The UAE has adopted a single tariff from the Cooperation Council for the Arab States of the Gulf (GCC), and customs duties are set at 5% of the CIF value of most goods. However, alcoholic, carbonated and sweetened beverages are subject to a duty of 50%, and e-smoking devices (tools and liquids used in them) and tobacco products are subject to a customs duty of 100%. Agricultural products and pharmaceuticals are exempt from customs duties.
A free zone does not levy customs duties on goods imported into its territory. A company registered in a free zone can import goods without paying customs duties.
Customs duties are also exempt from taxes in countries participating in the Greater Arab Free Trade Agreement of 1998.
Conclusions
Taking all of the above into consideration, it should be noted that the United Arab Emirates has created the most business-friendly conditions.

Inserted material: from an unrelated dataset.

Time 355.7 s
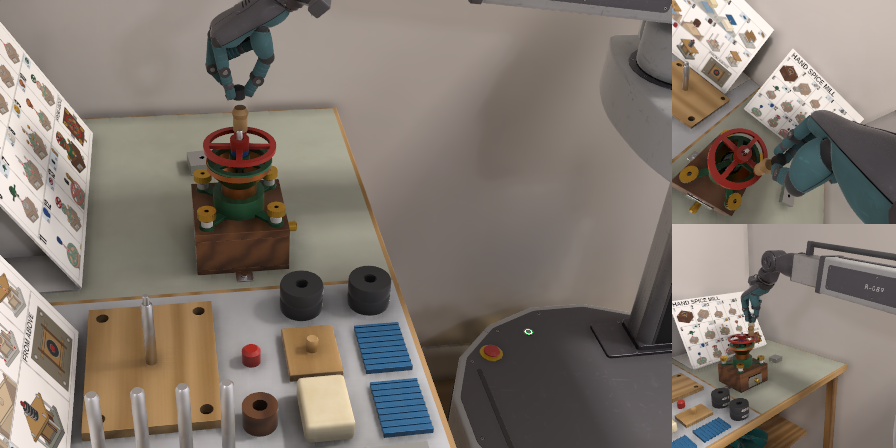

Direct tax obligations are rarely incurred by companies. VAT and excise duty are indirect taxes that ultimately fall on the shoulders of consumers. Customs duties are generally low, or in some cases absent altogether.
Companies operating in free zones are virtually tax-free if they conduct no internal business. Entrepreneurs planning their activities in free zones only need to consider the costs of opening and maintaining their company (for more information, see the article How much does it cost to open a company in the UAE?). A company's turnover, however, determines how significant such expenses are. Also, it is important to point out that fees associated with state and municipal services fall equally on individuals and corporations (see Taxation of individuals in the UAE). However, from the company's perspective, they don't appear so significant.